One of the hallmarks of Comme des Garçons is its approach to deconstruction. Rei Kawakubo has often taken a stance against traditional forms of fashion, choosing instead to dismantle the very structures that define clothing. Deconstruction in fashion means taking apart conventional garment patterns and reshaping them into something entirely new, often with exposed seams, unfinished edges, or pieces that seem intentionally incomplete. This technique became a signature of CdG , starting in the 1980s, when Kawakubo began experimenting with torn fabrics, uneven hems, and garments that appeared to be falling apart.
Through deconstruction, Kawakubo creates a sense of rawness and imperfection that challenges the notion of polished, flawless beauty. This rejection of traditional aesthetics is what sets Comme des Garçons apart from more commercial brands. Instead of adhering to the norm, the brand actively disrupts it, forcing the fashion world to reconsider the value of imperfection and the meaning of beauty.
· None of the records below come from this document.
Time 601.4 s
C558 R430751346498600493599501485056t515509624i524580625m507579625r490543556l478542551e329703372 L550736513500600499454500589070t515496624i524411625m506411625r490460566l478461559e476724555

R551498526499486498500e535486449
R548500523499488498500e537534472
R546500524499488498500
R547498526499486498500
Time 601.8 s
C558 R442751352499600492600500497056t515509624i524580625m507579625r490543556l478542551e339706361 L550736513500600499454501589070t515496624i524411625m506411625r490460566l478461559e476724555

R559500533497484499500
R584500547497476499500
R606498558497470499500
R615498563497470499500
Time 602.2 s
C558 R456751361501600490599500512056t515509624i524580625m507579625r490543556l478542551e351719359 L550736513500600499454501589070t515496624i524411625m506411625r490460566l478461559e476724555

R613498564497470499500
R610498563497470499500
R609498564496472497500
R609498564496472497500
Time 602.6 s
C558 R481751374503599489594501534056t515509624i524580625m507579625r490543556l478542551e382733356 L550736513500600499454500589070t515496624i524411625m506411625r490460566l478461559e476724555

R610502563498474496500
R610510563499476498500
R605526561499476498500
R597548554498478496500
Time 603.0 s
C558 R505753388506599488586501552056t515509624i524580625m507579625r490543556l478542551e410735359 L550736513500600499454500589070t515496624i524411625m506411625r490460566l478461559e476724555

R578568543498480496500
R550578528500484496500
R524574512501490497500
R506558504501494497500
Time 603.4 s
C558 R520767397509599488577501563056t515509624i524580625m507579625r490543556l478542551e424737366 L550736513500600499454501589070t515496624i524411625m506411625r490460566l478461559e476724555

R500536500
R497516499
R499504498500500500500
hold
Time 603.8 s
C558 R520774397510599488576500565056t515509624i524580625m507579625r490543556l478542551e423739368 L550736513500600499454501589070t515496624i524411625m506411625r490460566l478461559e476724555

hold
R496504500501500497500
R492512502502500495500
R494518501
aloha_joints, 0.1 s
Asymmetry and Unconventional Silhouettes
Another defining feature of Comme des Garçons’ avant-garde style is its embrace of asymmetry and unconventional silhouettes. Many of the brand’s pieces are intentionally lopsided, with garments featuring one sleeve longer than the other, uneven hemlines, or irregular shapes. This asymmetry is a direct rejection of the symmetrical, body-conforming garments that have dominated much of fashion history. In doing so, Kawakubo encourages wearers to rethink their understanding of proportion and balance in clothing.
Comme des Garçons often plays with exaggerated proportions, creating oversized or distorted shapes that seem to defy the body’s natural form. For example, many collections have featured garments that add bulk around unexpected areas, such as the shoulders, hips, or chest, resulting in shapes that are both unfamiliar and thought-provoking. These exaggerated forms serve as a commentary on the limitations of traditional fashion and the way it attempts to shape the human body into predetermined ideals of beauty and proportion.
Black as a Symbol of Rebellion
While Comme des Garçons is known for experimenting with different materials, shapes, and techniques, one recurring theme is the use of black. Throughout its history, black has been a dominant color in the brand’s collections, often symbolizing rebellion, nonconformity, and mystery. In the 1980s, when the fashion world was largely dominated by bright, bold colors, Kawakubo’s insistence on black set her apart. Her collections from that era were often described as “anti-fashion” due to their stark contrast to the trends of the time.
For Kawakubo, black represents more than just an aesthetic choice. It reflects her desire to strip away superficiality and focus on the essence of the garment itself. The use of black also serves as a blank canvas for the exploration of form and texture, allowing the construction and materiality of the garment to take center stage without the distraction of color.
Gender Fluidity and Androgyny
Comme des Garçons is also celebrated for its approach to gender fluidity and androgyny in fashion. Long before the concept of gender-neutral clothing became a trend, CdG was blurring the lines between traditional men’s and women’s wear. Kawakubo’s designs often reject the binary distinctions between masculine and feminine clothing, instead offering garments that can be worn by anyone, regardless of gender.
This androgynous approach is particularly evident in the brand’s menswear and womenswear collections, where similar silhouettes, materials, and styles are used for both genders. By doing so, Kawakubo challenges the societal norms that dictate how men and women should dress, Comme des Garcons hoodie promoting the idea that fashion should be about personal expression rather than adhering to traditional gender roles.
Art and Fashion Intersect
Comme des Garçons occupies a unique space where fashion and art intersect. Rei Kawakubo has always viewed her work as more than just clothing design—she sees it as a form of expression that transcends the commercial aspect of fashion. Many of her collections have been likened to performance art or sculpture, with garments that push the boundaries of what is wearable or functional.